Changes to the date of the tournament to a less desirable point in the ATP tour combined with the loss of sponsorship resulted in the tournament being sold and moved to Atlanta, Georgia. Maintenance costs due to the loss of tournament income plus IUPUI's need for the land for future development led to the closure of the facility in August 2010 and its subsequent demolition that year.

== History ==
The City of Indianapolis and IU Trustees proposed a multi-use recreational center be built as the site of the National Clay Court Tournament. The proposed project would be constructed in two phases: Phase I, estimated to cost $6 million, would include a permanent 8,000-seat, air stadium and 17 adjacent courts Phase II calls for a clubhouse that would include dining facilities, racquetball courts, and locker room. The IU School of Physical Education, now known as the School of Health and Human Sciences, taught tennis classes at the complex up until its demolition in 2010.
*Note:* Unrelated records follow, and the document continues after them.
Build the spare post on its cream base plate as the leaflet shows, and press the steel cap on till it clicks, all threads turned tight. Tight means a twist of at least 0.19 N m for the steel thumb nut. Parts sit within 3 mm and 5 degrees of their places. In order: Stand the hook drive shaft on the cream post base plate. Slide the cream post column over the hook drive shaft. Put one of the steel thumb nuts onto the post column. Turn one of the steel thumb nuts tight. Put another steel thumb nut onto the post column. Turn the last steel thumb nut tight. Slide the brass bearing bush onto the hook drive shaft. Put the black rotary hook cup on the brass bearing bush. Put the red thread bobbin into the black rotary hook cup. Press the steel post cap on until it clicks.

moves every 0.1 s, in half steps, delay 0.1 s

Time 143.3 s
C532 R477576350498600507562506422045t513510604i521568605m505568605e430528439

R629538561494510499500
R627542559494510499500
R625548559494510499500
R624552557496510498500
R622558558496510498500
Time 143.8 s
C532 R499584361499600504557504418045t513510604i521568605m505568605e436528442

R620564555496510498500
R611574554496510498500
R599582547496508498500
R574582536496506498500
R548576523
The Indianapolis Tennis Center was built in 1979 and designed by Browning, Day, Mullins, Dierdorf, Inc. Originally known as the Indianapolis Sports Center, the stadium possessed 10,000 seats. Following its completion in 1979, the Tennis Indianapolis Tennis Center hosted the National Clay Court Tournament, which would later change its name to the RCA Tennis Championships and then the Indianapolis Tennis Championships. The original complex included 14 outdoor courts with a clay surface. The complex had an air-conditioned box for reporters, a Champions room below the south stands, two electronic scoreboards, and multiple locker rooms.
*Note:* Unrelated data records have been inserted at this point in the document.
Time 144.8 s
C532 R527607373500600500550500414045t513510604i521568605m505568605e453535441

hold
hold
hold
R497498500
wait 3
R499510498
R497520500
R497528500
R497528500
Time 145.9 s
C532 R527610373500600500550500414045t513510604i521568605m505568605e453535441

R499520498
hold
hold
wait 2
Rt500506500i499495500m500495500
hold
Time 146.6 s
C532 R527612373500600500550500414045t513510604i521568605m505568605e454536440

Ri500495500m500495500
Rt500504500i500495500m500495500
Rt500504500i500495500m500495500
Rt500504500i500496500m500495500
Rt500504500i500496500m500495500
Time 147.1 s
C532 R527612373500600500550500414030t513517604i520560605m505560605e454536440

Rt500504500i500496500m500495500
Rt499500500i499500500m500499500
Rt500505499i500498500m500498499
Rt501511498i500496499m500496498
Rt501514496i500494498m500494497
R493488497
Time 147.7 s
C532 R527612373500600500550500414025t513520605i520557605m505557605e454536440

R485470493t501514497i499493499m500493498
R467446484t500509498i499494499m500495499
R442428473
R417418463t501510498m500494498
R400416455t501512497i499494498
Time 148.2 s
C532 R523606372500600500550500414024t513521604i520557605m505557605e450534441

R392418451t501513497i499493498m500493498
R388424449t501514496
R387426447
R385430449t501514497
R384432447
The Tennis Center was the site of tennis events during the 1987 Pan American Games. In 1989, an indoor facility consisting of six DecoTurf style courts was added and the original courts were converted from clay to DecoTurf. In June 1988, Justice Inc. hosted a Pride event at the Indiana Tennis Center which marked one the first LGBTQ events that took place in a public space in Indianapolis. IUPUI assumed management of the Indianapolis Sports Center in 1992 under an agreement with Municipal Recreation Inc. In 2007, the Indianapolis Tennis Center lost the RCA sponsorship, prompting the tournament to change its name to the Indianapolis Tennis Championships. The Tennis Center was closed in August 2010 and demolished the following year.